|
O, 4X4'ün hakkını veriyor
Dağ, taş, toprak, çamur. Yani otomobil kullanmanın zor olduğu her türlü yol şartı ve üstesinden gelen bir 4X4, yani arazi aracı. Türkiye yolları arazi aracı tutkunları için biçilmiş kaftan. Aslında bolca çukurlarıyla İstanbul da.
Çünkü, çukurların üstesinden gelmek ve günümüzün modası olan ve neredeyse her mahalleye yapılan kasislerden durmadan kurtulmanın tek yolu diye düşünenler de var. Tabii ki aslında, hafta sonlarını daha çok su sporlarına, dağ, kayak ya da diğer doğa sporlarına ayıranların birinci tercihi.
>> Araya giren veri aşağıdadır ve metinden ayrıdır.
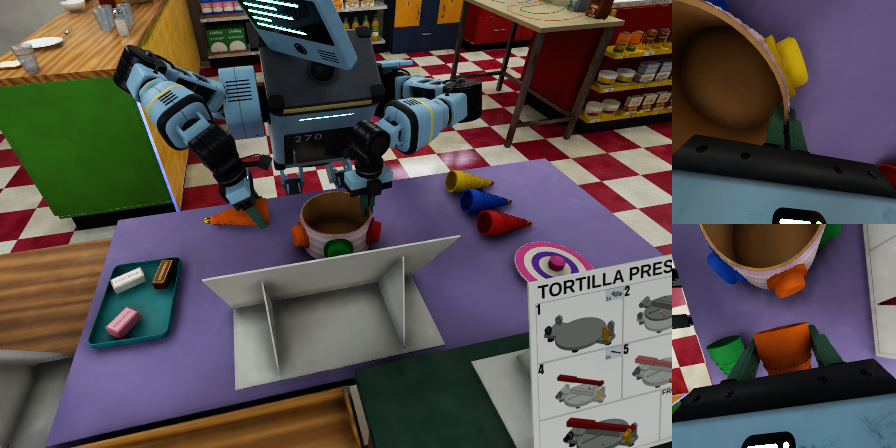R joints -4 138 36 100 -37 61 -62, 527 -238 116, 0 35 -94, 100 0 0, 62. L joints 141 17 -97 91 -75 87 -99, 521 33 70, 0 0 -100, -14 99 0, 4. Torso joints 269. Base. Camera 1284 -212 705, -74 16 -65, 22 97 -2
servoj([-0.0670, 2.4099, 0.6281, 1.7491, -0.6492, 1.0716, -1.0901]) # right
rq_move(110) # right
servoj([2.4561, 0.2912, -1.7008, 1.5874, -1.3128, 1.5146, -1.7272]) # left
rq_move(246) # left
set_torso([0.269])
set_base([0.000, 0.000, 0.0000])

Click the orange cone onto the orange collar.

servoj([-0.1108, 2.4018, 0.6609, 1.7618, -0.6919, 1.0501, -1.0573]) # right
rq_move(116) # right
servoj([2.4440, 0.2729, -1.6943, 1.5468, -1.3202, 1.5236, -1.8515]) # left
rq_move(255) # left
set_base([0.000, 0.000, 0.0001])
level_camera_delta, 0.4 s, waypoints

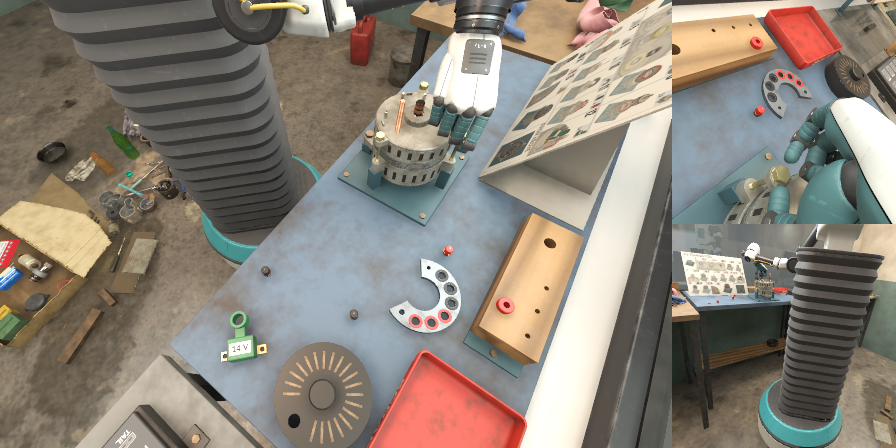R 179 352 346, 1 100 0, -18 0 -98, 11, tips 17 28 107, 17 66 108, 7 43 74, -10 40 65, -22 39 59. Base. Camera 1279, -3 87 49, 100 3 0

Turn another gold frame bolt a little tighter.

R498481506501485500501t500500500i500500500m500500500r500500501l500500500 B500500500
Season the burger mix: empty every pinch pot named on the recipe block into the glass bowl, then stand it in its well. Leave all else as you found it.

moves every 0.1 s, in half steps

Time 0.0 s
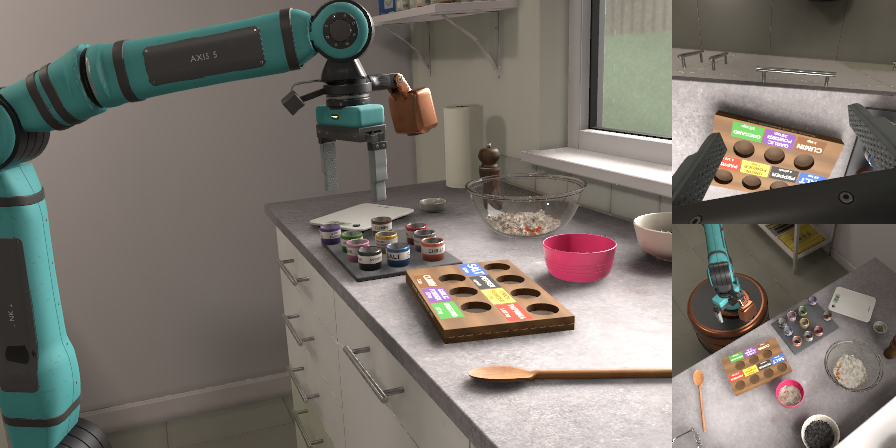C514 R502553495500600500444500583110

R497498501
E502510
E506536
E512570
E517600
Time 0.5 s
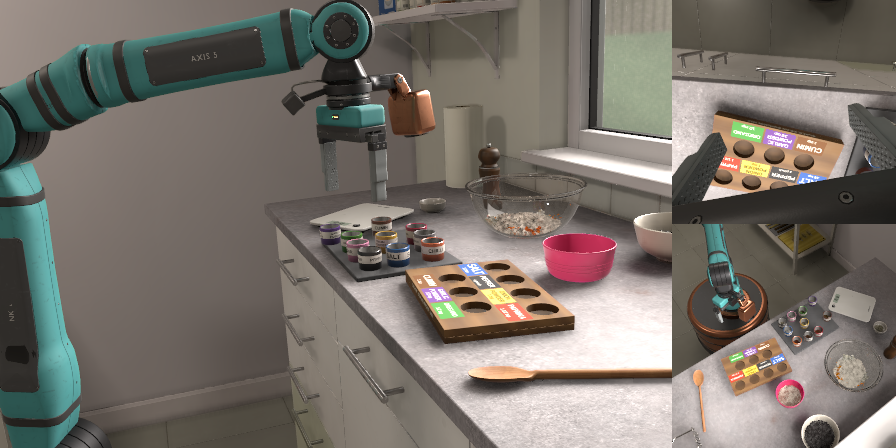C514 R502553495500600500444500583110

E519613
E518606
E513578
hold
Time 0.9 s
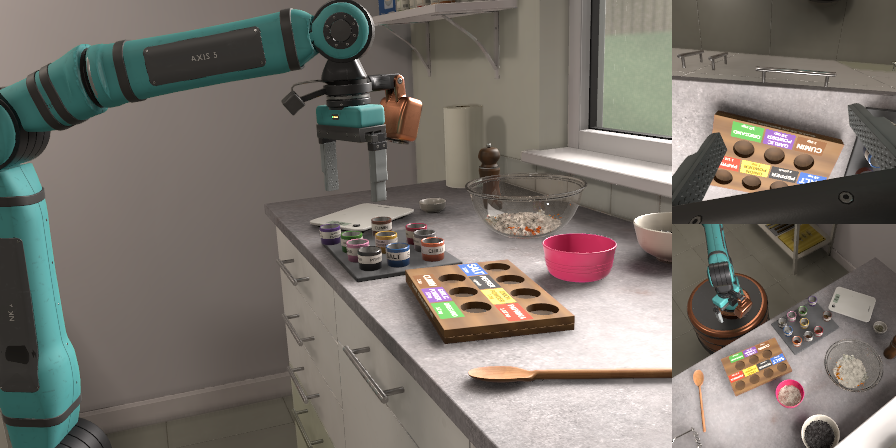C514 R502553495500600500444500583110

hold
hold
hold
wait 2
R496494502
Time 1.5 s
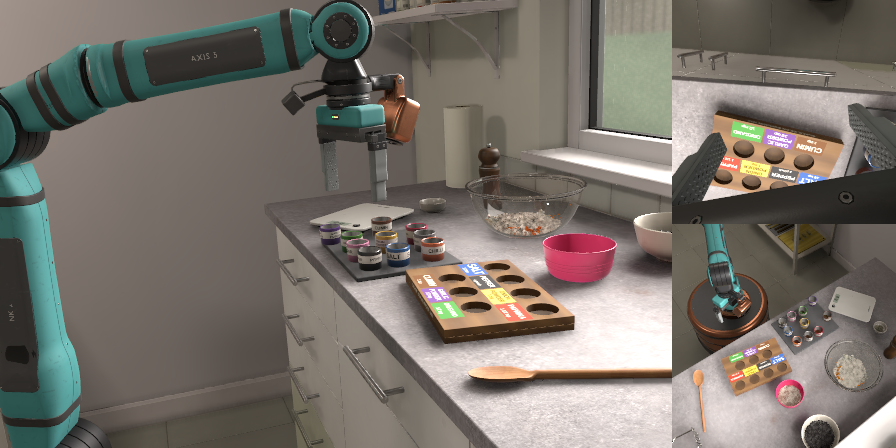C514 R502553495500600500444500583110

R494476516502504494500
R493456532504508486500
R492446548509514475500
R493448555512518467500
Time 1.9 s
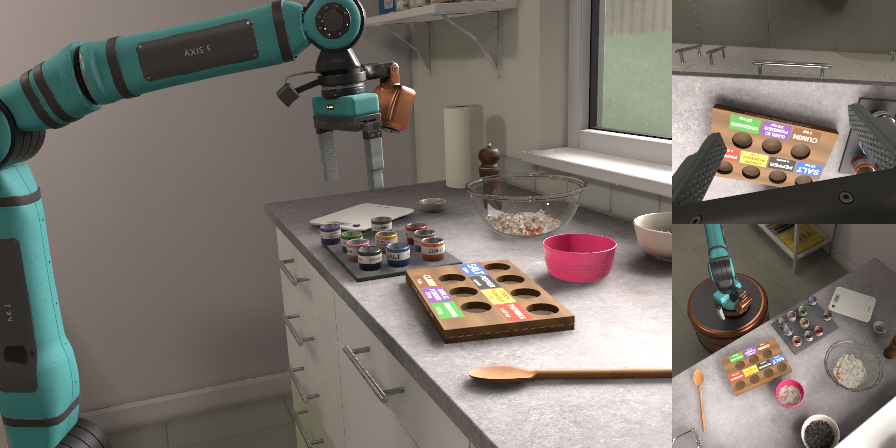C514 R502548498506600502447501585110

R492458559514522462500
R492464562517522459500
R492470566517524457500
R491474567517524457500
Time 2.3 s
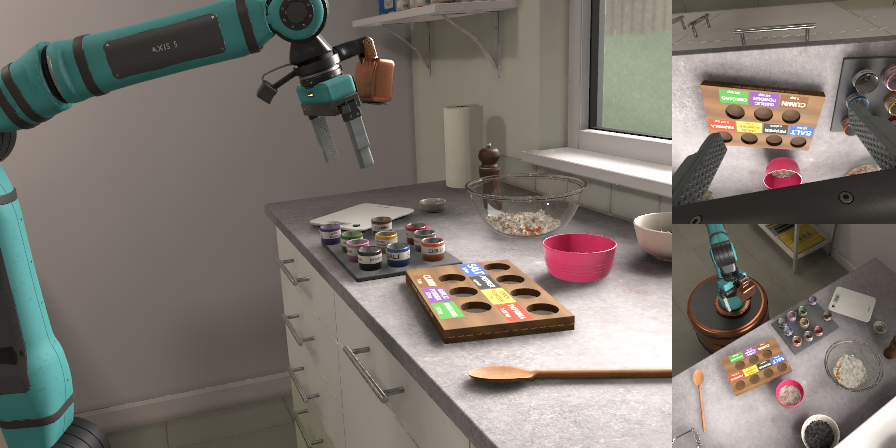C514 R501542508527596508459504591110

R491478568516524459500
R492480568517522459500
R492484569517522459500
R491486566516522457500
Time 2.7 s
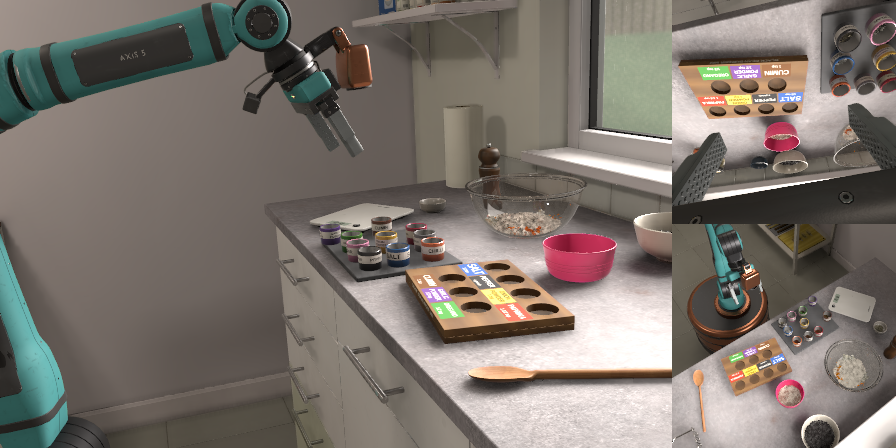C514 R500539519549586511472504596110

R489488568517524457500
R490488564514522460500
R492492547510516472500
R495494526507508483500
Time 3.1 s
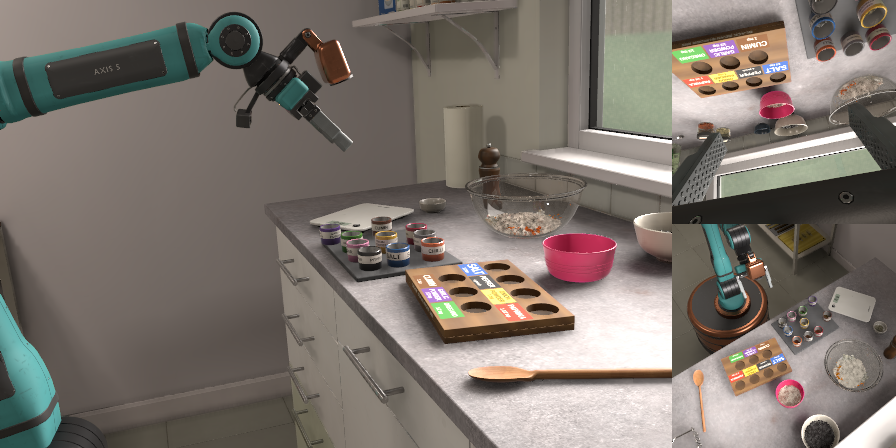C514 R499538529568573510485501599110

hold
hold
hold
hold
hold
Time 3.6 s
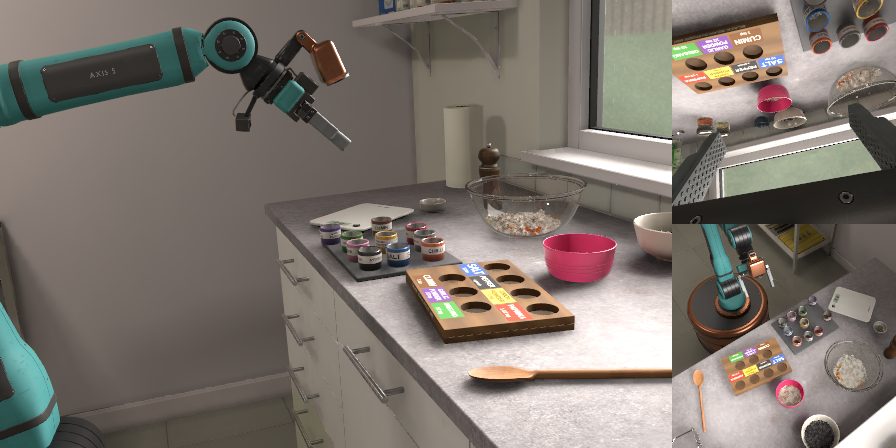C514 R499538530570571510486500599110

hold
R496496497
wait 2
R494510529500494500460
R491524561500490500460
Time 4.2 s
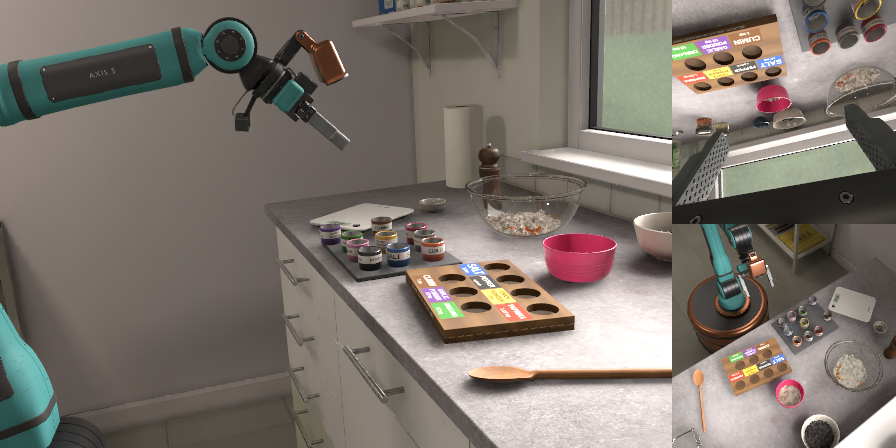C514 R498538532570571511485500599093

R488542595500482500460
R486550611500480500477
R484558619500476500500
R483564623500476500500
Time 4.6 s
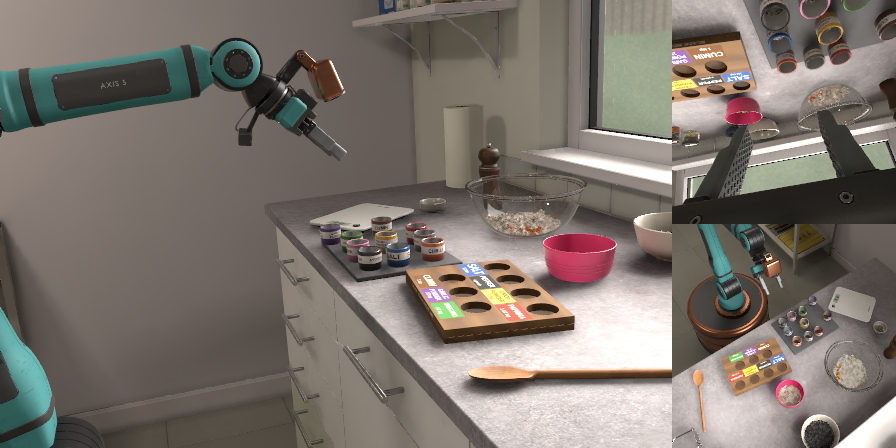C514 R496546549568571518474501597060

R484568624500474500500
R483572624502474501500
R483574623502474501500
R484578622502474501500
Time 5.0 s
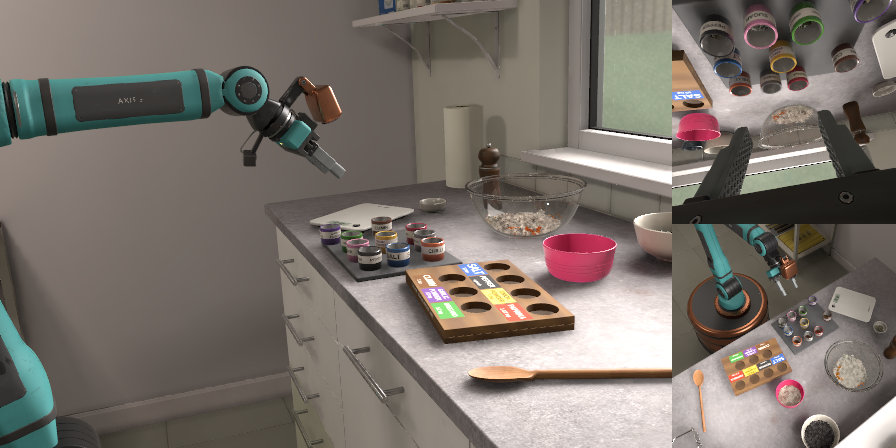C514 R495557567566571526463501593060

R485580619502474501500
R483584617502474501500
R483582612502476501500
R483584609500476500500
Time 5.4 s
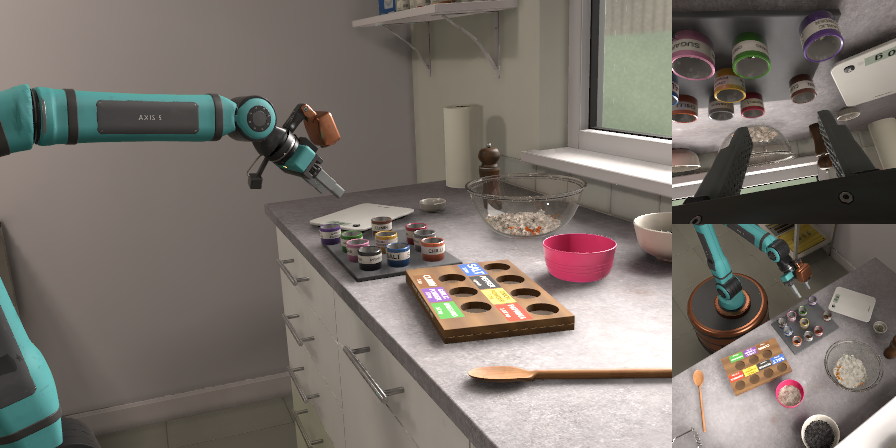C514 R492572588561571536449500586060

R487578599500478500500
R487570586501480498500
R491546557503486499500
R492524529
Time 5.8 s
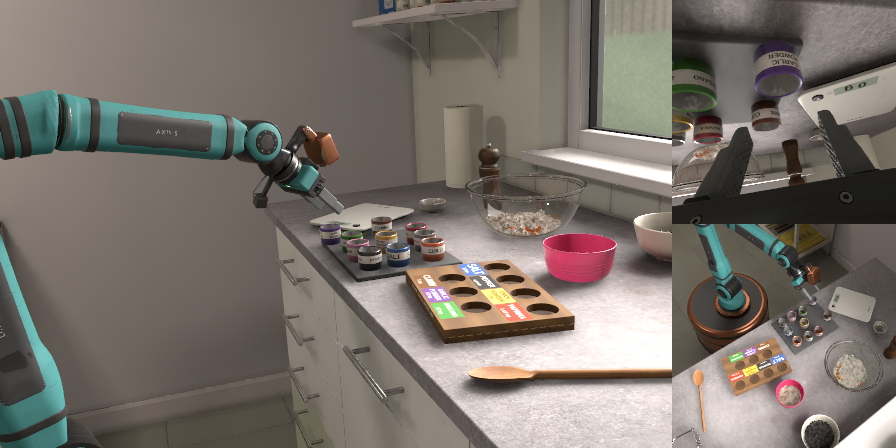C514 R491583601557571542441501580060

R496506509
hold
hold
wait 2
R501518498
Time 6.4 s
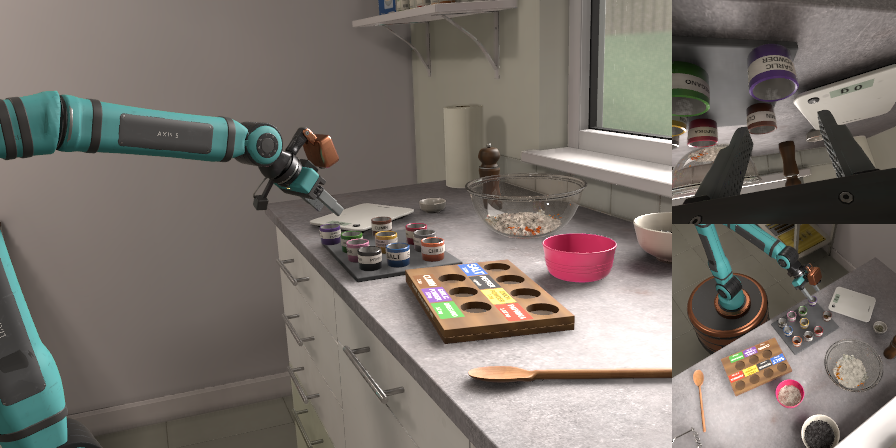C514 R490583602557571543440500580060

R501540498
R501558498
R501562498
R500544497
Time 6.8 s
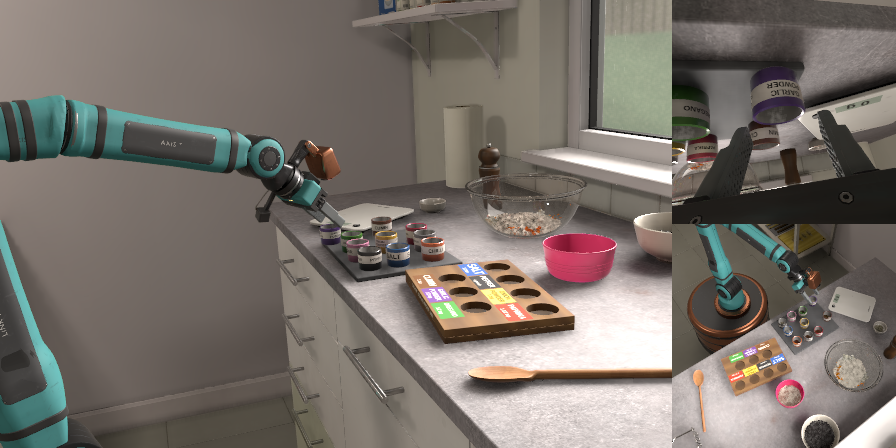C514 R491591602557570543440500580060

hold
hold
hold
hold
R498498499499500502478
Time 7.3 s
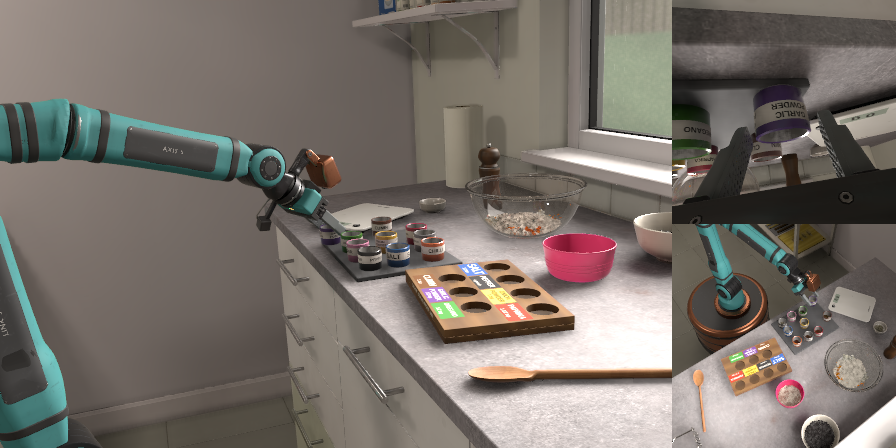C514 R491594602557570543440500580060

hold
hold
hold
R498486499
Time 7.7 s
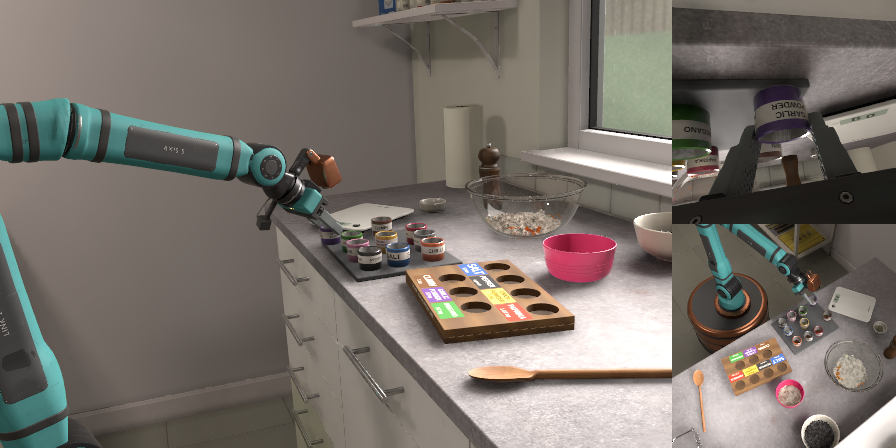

Kendini yüksekte ve güvende hissettiren arazi araçlarının pazarı Türkiye'de her geçen gün artıyor. Ancak arazi aracını gerçek arazi koşullarında kullanan ve bu amaçla satın alanların sayısı az. İstanbul'da özellikle kadın sürücüler güvenlik ve "moda" diye arazi aracı satın alıyor.
Gerçek arazi şartlarında
Tekser İnşaat'ın sahibi Muammer Kitapçı'nın oğlu ve şirketin Yapı Yatırımları Koordinatörü Cem Kitapçı, bir off-road tutkunu. Kitapçı, doğanın her türlü zor şartıyla sahibi olduğu dört arazi aracıyla başa çıkıyor. İstanbul Off-Road Klübü'nün de başkanı olan Kitapçı'nın gözü 1993'ten beri arazi aracından başka birşey görmüyor. Land Rover Discovery, 110, Range Rover ve S3'ten oluşan 4X4'leri değiştirmeyi, ya da elden çıkarmayı asla düşünmüyor.
Şirketin yurtdışındaki şantiyelerinin sorumluluğunu yürüttükten sonra kendi deyimiyle "Şark hizmeti"ne geçtiğimiz yıllarda son vererek İstanbul'a gelen Kitapçı, bulduğu bütün boş vakitleri "4X4 merkezli" haftasonu programlarına ayırıyor.
1990 yılında Camel Trophy seçimlerinde başarılı olarak yarışlara katılan ve dereceye giremese de çok zor yol ve iklim şartlarında gerçekleşen yarışı tamamlayan Kitapçı'nın maceracı ruhu onu bir serüvenden diğerine sürüklüyor.
Şimdiye kadar Toroslar, Kaçkarlar, Konya Çölü ve Kaz Dağı'nın da aralarında bulunduğu doğası muhteşem ancak yolları da bir o kadar zorlu olan pek çok bölgede arazi aracının gücünü ve performansını deneyen Kitapçı, İstanbul trafiğinde arazi aracının kendisi için "kurtuluş" anlamına geldiğini anlatıyor. "Bir kere yüksektesiniz ve yolun ilerisindeki her türlü kaza ya da sıkıkışıklığı görüyorsunuz. İstanbul'da trafik çok çabuk yavaşlıyor. 4X4'le önlem almak daha kolya" diyen Kitapçı, bütün kasisleri de durmadan geçmenin keyfini yaşadığını itiraf ediyor.